Figure 4 shows the comparison based on disease detection time. WBT uses the existing symptoms, compares them based on the query. As there is no network built and for every query comparison with every symptom in the database is checked it takes more amount of time. RADD has an efficient radial basis neural network which is already trained to handle similar data inputs. Hence RADD produces the result in less time compared to WBT.
Figure 5 shows the performance comparison based on accuracy of the output. In WBT, the queries are evaluated based on the patient’s experiences. The real symptoms may be hidden or not have occurred directly to the patients. The relationship between various symptoms is not handled and hence accuracy of WBT is less than RADD. RADD uses the actual patient’s database that are anonymized and supplied by medical institutions.
Hence the network which is trained to handle such data provides more accurate results than a web based searching system.
Thus a system used for detecting diseases using radial basis neural network is built and its performance is hence compared with existing system. The reduction in the execution time of disease detection system, the efficiency in terms of both sensitivity and accuracy of the results were also compared along with usage of a tunable parameter, RBF network as a function approximation network which was used to group similar data. The proposed method has the following advantages - less time, reduction in number of tests and early detection.
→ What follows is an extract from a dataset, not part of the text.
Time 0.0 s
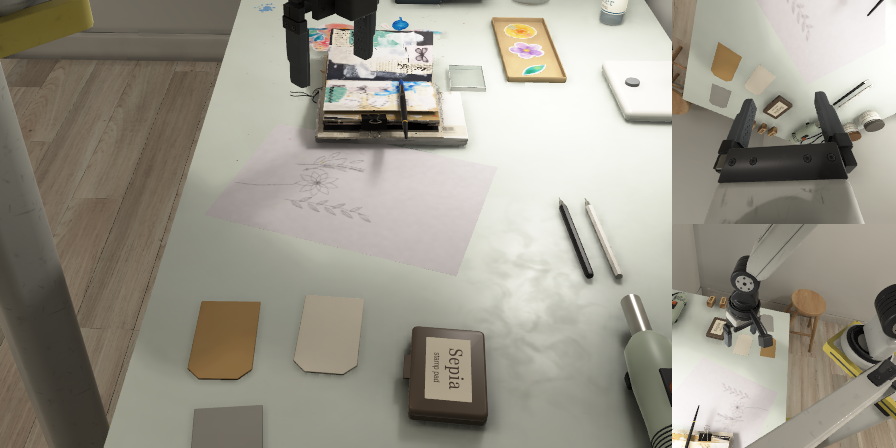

The system recognized the anonymized data efficiently and classified maximum number of individual diseases. Excellent tuning parameter between accuracy and sensitivity was established and with more accuracy associated with less time. Also, the system self- assisted when error increases.
As continuation of this work, RADD will be put in use to effectively analyze the failures occurring in automotive vehicles. In present scenario, On-Board Diagnostics (OBD) is in place to assist in identifying the type of failure with certain limitations on the fault error codes. This proposed user-friendly system will surpass the existing methods and reduce lot of time and efforts invested into such analysis.